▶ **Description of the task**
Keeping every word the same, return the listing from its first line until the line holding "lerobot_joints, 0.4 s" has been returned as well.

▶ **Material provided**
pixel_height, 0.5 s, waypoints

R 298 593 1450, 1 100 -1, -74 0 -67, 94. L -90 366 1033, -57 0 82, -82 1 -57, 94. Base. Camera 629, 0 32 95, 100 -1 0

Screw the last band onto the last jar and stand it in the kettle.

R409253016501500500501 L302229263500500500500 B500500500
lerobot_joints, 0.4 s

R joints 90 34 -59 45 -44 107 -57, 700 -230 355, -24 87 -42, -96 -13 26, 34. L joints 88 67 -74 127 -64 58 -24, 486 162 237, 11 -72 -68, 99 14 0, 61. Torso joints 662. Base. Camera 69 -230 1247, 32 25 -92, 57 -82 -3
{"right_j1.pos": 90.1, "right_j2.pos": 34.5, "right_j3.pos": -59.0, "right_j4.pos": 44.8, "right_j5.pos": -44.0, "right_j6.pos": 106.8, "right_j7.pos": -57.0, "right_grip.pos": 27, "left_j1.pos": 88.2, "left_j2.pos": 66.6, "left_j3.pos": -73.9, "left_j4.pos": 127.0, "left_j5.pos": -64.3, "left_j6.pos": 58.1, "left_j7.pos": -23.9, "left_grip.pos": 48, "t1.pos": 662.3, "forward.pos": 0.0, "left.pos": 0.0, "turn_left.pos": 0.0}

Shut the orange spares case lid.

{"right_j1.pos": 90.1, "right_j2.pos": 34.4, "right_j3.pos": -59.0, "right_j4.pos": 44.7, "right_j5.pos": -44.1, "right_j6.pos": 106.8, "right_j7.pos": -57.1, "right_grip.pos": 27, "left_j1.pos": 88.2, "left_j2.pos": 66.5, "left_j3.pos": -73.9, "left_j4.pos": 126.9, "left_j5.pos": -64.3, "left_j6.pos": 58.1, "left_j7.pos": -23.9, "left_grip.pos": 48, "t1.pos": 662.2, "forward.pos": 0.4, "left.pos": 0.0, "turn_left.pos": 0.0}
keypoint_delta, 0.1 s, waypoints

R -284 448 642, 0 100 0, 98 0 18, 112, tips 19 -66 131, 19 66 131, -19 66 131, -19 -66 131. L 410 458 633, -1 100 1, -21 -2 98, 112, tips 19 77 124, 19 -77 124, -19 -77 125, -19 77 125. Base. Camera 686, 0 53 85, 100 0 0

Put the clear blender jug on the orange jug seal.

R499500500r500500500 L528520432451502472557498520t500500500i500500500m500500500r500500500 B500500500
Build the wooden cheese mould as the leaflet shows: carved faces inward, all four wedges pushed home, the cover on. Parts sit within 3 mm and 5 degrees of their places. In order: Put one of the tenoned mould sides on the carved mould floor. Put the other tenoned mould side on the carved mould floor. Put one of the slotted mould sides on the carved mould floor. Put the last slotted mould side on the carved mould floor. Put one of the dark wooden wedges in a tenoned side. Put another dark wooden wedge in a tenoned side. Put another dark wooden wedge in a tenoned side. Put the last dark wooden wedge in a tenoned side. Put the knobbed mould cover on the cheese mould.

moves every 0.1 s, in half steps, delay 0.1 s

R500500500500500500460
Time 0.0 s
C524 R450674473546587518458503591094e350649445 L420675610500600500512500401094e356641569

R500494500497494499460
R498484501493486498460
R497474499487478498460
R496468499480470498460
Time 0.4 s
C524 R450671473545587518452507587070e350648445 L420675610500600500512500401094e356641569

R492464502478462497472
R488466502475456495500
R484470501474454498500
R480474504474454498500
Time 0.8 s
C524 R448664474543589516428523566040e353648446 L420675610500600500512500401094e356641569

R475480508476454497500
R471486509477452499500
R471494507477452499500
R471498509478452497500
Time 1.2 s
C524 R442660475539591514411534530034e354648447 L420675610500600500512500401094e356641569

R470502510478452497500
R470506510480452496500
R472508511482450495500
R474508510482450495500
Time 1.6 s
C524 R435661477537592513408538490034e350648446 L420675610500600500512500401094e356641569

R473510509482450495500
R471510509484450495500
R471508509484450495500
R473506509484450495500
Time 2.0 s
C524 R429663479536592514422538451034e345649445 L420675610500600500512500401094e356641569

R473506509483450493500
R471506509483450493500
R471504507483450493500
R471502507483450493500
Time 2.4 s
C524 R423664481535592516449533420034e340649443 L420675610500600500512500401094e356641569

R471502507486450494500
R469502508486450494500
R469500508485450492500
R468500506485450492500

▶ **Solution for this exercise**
pixel_height, 0.5 s, waypoints

R 298 593 1450, 1 100 -1, -74 0 -67, 94. L -90 366 1033, -57 0 82, -82 1 -57, 94. Base. Camera 629, 0 32 95, 100 -1 0

Screw the last band onto the last jar and stand it in the kettle.

R409253016501500500501 L302229263500500500500 B500500500
lerobot_joints, 0.4 s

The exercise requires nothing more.